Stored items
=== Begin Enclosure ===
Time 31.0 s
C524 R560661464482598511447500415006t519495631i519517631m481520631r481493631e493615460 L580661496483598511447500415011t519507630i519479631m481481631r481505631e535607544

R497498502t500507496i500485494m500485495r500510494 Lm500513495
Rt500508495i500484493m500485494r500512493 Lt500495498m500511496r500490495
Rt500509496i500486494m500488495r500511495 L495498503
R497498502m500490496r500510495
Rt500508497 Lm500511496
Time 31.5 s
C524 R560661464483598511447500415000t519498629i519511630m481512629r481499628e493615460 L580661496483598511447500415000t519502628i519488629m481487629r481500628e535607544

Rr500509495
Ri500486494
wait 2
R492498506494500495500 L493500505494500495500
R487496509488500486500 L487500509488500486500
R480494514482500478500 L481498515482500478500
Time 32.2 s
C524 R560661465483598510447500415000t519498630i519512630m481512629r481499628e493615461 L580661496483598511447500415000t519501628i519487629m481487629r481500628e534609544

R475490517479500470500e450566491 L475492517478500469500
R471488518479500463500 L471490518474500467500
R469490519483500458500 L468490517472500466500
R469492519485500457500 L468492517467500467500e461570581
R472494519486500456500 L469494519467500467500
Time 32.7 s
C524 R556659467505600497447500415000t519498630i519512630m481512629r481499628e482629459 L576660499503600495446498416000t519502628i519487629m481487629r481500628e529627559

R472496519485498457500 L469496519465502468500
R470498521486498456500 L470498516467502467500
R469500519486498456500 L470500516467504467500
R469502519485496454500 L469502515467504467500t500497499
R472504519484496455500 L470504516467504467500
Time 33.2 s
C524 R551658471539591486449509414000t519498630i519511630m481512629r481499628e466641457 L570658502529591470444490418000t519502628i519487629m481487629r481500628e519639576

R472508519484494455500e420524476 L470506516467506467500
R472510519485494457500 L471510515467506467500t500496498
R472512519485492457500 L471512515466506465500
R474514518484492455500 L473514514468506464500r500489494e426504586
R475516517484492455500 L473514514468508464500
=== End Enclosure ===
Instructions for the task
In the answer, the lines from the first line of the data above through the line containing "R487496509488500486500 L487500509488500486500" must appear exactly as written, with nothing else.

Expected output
Time 31.0 s
C524 R560661464482598511447500415006t519495631i519517631m481520631r481493631e493615460 L580661496483598511447500415011t519507630i519479631m481481631r481505631e535607544

R497498502t500507496i500485494m500485495r500510494 Lm500513495
Rt500508495i500484493m500485494r500512493 Lt500495498m500511496r500490495
Rt500509496i500486494m500488495r500511495 L495498503
R497498502m500490496r500510495
Rt500508497 Lm500511496
Time 31.5 s
C524 R560661464483598511447500415000t519498629i519511630m481512629r481499628e493615460 L580661496483598511447500415000t519502628i519488629m481487629r481500628e535607544

Rr500509495
Ri500486494
wait 2
R492498506494500495500 L493500505494500495500
R487496509488500486500 L487500509488500486500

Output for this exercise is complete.